To overcome these shortcomings, the present study investigates the creation of a recycled composite filament based on a blend of rPET and poly(ethylene terephthalate glycol-modified) (PETG), filled with biomass-based activated carbon and compatibilized by the chain extender pyromellitic dianhydride (PMDA) compatibilizer to offset degradation and improve interfacial adhesion between the phases of the polymer. Through altering the additive compositions, composite filaments of an even diameter of 1.75 ± 0.05 mm were fabricated using melt extrusion to be used for FDM applications. Reactive melt extrusion was utilized for the processing of the material. Thermal testing and rheological indicated increased crystallinity and thermal stability for the PMDA-modified blends. Mechanical properties were shown to increase tensile strength and modulus significantly, especially in the PETG-rich samples, with more ductility retained. FDM trials evidenced good printability with minimal warpage, stable extrusion flow, and improved layer adhesion.

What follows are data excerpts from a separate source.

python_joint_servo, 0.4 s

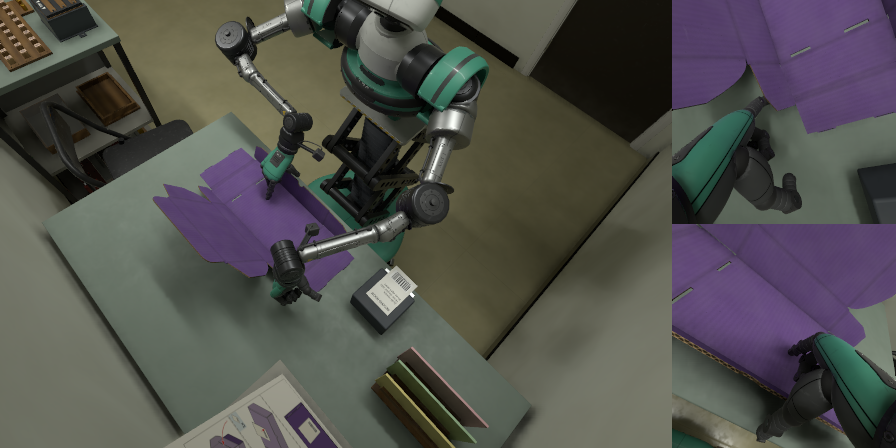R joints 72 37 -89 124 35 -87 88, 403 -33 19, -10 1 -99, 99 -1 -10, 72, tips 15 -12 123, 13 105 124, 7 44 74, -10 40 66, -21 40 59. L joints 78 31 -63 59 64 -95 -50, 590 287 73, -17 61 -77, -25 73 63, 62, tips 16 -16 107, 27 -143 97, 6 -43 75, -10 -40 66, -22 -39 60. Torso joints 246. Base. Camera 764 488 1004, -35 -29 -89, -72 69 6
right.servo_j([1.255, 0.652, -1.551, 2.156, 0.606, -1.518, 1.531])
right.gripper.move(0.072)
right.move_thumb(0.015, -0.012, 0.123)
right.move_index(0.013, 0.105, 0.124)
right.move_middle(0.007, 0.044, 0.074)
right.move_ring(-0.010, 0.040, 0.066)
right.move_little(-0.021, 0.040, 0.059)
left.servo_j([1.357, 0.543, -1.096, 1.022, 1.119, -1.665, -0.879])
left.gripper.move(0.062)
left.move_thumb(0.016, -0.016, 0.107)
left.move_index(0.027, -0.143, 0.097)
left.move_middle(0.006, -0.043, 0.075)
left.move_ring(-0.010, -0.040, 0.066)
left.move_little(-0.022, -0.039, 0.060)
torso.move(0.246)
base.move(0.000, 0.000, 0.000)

The synergistic effect of PMDA and activated carbon enhanced both material structure and performance, making it possible to produce strong, printable filaments from recycled and commercial polymers. This research offers a scalable and inexpensive route to the production of mechanically reinforced, functionally graded filaments, beneficial to circular economy initiatives in polymer engineering.
Keywords: Fused deposition modeling, Material extrusion-additive manufacturing, Polymer composites, Reactive extrusion, Recycled Poly(ethylene terephthalate)